Intervista pubblicata il 22 novembre 2015
PIETRO DE SILVA, attore, commediografo e regista, noto al grande pubblico per la sua partecipazione al capolavoro di Benigni “La vita è bella” nel ruolo di Bartolomeo, uno dei prigionieri del lager.
IL TEATRO UNISCE TUTTI QUELLI CHE LO FANNO, SIA COME PROFESSIONE CHE COME HOBBY. LEI È D’ACCORDO?
Assolutamente, non ci sono dei distinguo. Il teatro è universale. Si differenzia solo per le modalità, nel senso che il teatro amatoriale è una forma di spettacolo fatta per mera passione, mentre il teatro professionale è una ragione di vita. Ciò non toglie che il teatro amatoriale, se fatto con classe e perspicacia, può essere altrettanto emozionante e valido.
COME È INIZIATA LA SUA PASSIONE PER IL TEATRO?
Nel 1966 i primi filmini in super 8, nel 67 le prime recite ai boy scout su brani tratti dalle commedie di Eduardo De Filippo e nel 74 il primo contratto teatrale in una piece drammatica meravigliosa, di Peter Weiss dal titolo Marat Sade.
COSA NE PENSA DEL TEATRO FATTO DA SEMPLICI APPASSIONATI?
Che è straordinario e fondamentale per la comunicazione e la voglia di esistere di ogni individuo.
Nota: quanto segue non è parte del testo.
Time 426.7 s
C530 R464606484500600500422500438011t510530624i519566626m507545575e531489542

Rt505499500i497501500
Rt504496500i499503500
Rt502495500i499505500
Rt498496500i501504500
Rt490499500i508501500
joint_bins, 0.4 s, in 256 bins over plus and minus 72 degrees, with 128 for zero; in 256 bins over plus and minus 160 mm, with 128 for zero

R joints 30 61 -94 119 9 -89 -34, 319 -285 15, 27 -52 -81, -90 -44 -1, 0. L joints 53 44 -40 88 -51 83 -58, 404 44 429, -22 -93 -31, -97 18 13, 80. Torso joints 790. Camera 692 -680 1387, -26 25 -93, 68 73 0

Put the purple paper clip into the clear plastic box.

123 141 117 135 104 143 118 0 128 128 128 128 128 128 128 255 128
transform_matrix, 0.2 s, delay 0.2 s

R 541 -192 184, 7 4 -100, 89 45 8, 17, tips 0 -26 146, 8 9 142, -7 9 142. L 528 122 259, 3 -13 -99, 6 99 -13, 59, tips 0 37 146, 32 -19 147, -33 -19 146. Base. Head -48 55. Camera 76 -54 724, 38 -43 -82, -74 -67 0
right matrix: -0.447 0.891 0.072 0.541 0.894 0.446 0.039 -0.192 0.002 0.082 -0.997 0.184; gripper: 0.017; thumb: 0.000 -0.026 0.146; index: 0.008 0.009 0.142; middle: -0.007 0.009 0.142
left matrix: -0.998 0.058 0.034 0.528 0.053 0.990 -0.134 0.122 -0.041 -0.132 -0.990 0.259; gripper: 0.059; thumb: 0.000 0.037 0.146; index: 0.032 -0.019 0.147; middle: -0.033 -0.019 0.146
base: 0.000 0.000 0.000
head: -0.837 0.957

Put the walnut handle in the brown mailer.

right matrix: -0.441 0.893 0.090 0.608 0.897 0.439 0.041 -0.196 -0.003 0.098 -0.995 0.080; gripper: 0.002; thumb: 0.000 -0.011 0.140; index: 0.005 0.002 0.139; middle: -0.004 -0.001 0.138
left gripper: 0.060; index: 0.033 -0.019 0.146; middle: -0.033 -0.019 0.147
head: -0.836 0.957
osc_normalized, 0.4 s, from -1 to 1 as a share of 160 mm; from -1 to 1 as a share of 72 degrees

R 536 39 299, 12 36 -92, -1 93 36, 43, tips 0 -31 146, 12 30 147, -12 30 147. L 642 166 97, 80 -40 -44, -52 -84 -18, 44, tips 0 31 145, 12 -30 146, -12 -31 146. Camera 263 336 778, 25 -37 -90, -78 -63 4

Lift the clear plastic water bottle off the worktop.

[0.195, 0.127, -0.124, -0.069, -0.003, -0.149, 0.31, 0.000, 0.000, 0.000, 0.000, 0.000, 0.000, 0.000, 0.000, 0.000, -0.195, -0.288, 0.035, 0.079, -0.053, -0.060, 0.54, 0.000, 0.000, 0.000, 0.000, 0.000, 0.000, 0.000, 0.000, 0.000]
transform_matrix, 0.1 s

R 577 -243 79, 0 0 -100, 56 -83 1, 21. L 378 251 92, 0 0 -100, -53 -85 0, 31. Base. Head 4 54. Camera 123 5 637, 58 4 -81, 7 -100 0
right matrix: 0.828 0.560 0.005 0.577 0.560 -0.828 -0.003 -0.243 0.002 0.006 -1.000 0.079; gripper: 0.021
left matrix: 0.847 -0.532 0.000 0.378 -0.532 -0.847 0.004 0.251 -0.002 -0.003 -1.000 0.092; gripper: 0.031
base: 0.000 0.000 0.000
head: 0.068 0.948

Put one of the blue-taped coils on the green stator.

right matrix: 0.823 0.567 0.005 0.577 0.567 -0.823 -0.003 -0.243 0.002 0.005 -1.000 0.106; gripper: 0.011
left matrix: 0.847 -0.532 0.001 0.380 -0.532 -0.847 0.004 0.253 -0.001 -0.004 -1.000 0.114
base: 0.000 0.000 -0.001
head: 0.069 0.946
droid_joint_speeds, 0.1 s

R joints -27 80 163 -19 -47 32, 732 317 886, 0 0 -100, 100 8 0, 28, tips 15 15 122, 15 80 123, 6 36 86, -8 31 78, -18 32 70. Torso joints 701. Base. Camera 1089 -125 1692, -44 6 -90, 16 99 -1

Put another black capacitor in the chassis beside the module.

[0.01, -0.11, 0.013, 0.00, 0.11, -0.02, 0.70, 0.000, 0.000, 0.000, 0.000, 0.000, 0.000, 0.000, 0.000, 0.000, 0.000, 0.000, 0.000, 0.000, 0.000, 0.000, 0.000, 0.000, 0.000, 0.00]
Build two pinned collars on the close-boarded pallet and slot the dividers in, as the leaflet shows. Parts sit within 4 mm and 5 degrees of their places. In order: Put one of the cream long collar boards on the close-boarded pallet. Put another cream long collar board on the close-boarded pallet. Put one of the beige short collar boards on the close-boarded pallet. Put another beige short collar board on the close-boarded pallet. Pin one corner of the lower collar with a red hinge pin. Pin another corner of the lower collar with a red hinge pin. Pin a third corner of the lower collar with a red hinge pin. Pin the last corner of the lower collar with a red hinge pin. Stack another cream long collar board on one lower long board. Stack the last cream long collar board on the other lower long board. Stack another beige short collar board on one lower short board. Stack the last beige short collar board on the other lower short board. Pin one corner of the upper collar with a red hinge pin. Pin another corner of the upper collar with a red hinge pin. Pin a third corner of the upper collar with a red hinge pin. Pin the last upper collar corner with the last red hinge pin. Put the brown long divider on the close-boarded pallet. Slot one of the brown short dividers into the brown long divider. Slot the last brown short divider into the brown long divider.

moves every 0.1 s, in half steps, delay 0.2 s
Va incoraggiato e incrementato.
LE È MAI CAPITATO, DOPO AVER ASSISTITO A UNO SPETTACOLO AMATORIALE, DI PENSARE: “QUESTI QUI SONO PIÙ BRAVI DI ALCUNI PROFESSIONISTI”?
Sicuramente mi è capitato di cogliere le potenzialità di qualche singolo interprete, dicendo a me stesso che è molto più emozionante di alcuni dei cosiddetti “professionisti” che ci sono in circolazione.